Common Corpus: building AI as Commons

At our April AI and the Commons community call, we heard from Pierre-Carl Langlais, a digital humanities researcher, Wikipedian, and a passionate advocate for open science. Pierre-Carl, is also the co-founder of a French AI startup, Pleias, and the coordinator of Common Corpus, a public domain dataset for training LLMs. During the call, he talked about ways in which generative AI models can be designed and built as a Commons.

This is the approach adopted by his company, Pleias, guided by a mission to build open science LLMs trained on open sources of data and shared under permissible licenses. AI as the Commons means that the data sets are also ethically sourced and culturally diverse. In his talk, Pierre-Carl walked us through ways of building such data sets and using them to create pre-trained models. In the last part of his talk, he described fine-tuning as a commons-based practice in which communities adapt models to their needs.

Pierre-Carl opened his talk by saying that AI does not constitute a form of autonomous intelligence – its capacities stem directly from the training corpus. Thanks to the extension of current models’ contextual windows, large language models have de facto become cultural models that are able to deal with a variety of formats and languages. That is why the question of data, how it is sourced and curated is so crucial.

Pierre-Carl used the example of GPT-3 to illustrate the precariousness of existingdata sets. Content available online is repurposed as “free,” web archives meant to preserve content have become sources for training commercial models, and some of the content used is most probably pirated. These issues are not just about intellectual property – “data issues are cultural issues”. One example given by Pierre-Carl was the data annotation work done by outsourced labour in the majority world. The case of these exploitative practices is well known – but only now it is becoming clear that it is potentially a source of linguistic bias for the models, as they adapt the conversational style of people performing the model refinement work.

We agree with Pierre-Carl that, in its current shape, “LLMs are a corrosive force for the Digital Commons.” Without safeguards and well-established, public-purpose-driven practices, technology development can disproportionately serve the interests of parties with more economic power and resources.

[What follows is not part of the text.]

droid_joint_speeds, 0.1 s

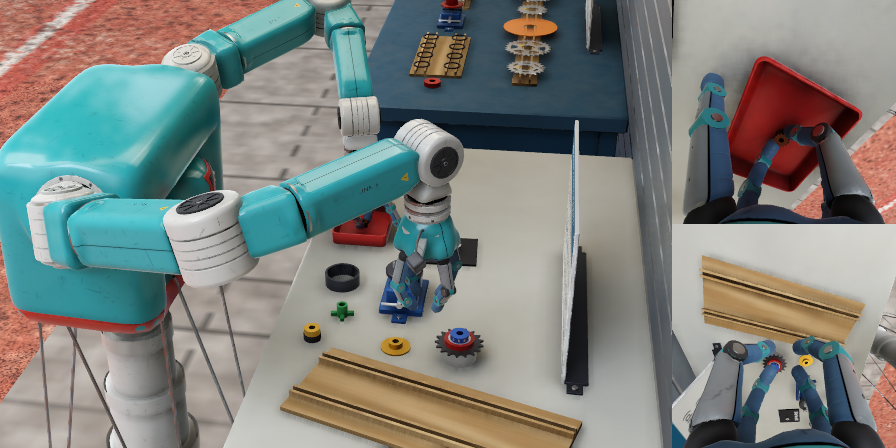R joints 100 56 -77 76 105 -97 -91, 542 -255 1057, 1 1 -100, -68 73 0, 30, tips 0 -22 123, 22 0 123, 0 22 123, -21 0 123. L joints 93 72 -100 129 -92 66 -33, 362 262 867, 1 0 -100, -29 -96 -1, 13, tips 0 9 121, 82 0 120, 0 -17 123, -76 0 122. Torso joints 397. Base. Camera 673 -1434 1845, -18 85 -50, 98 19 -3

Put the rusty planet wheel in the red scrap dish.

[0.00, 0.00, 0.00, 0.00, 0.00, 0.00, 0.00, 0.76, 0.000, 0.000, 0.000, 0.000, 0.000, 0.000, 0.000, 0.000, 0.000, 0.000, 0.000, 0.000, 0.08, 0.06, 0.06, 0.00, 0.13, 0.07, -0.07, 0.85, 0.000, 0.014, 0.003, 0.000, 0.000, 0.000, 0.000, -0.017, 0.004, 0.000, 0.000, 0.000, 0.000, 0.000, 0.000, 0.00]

In our recent white paper on commons-based data set governance, we note that

In the context of AI development, this is particularly true for companies that did best in the previous wave of digital innovation and enjoy significant economies of scale, to the detriment of parties that contribute to the commons but lack such power.

Pierre-Carl made also a key point about the ongoing-push for counter regulation –with the New York Times suing Microsoft and OpenAI for infringement of the publisher’s copyrights. This will lead AI companies to sign licensing deals with rightsholders. There are first examples of such deals: between Reddit and Google, or Le Monde and OpenAI. A licensed approach to model training creates one more risk of gatekeeping, as only the largest companies will be able to afford the licensing costs. Launched a bit over a month ago, Common Corpus is an attempt to address these challenges by presenting a new way of contributing to the development of AI as Commons.

As the largest training data set for language models based on open content to date, Common Corpus is built with open data, including administrative data as well as cultural and open-science resources – like CC-licensed YouTube videos, 21 million digitized newspapers, and millions of books, among others. With 180 billion words, it is currently the largest English-speaking data set, but it is also multilingual and leads in terms of open data sets in French (110 billion words), German (30 billion words), Spanish, Dutch, and Italian. Developing Common Corpus was an international effort involving a spectrum of stakeholders from the French Ministry of Culture to digital heritage researchers and open science LLM community, including companies such as HuggingFace, Occiglot, Eleuther, and Nomic AI. The collaborative effort behind building the data set reflects a vision of fostering a culture of openness and accessibility in AI research. Releasing Common Corpus is an attempt at democratizing access to large, quality data sets, which can be used for LLM training. Common Corpus aims to become a key component of a wider pretraining Commons ecosystem such as the “licensed” Pile currently prepared by Eleuther.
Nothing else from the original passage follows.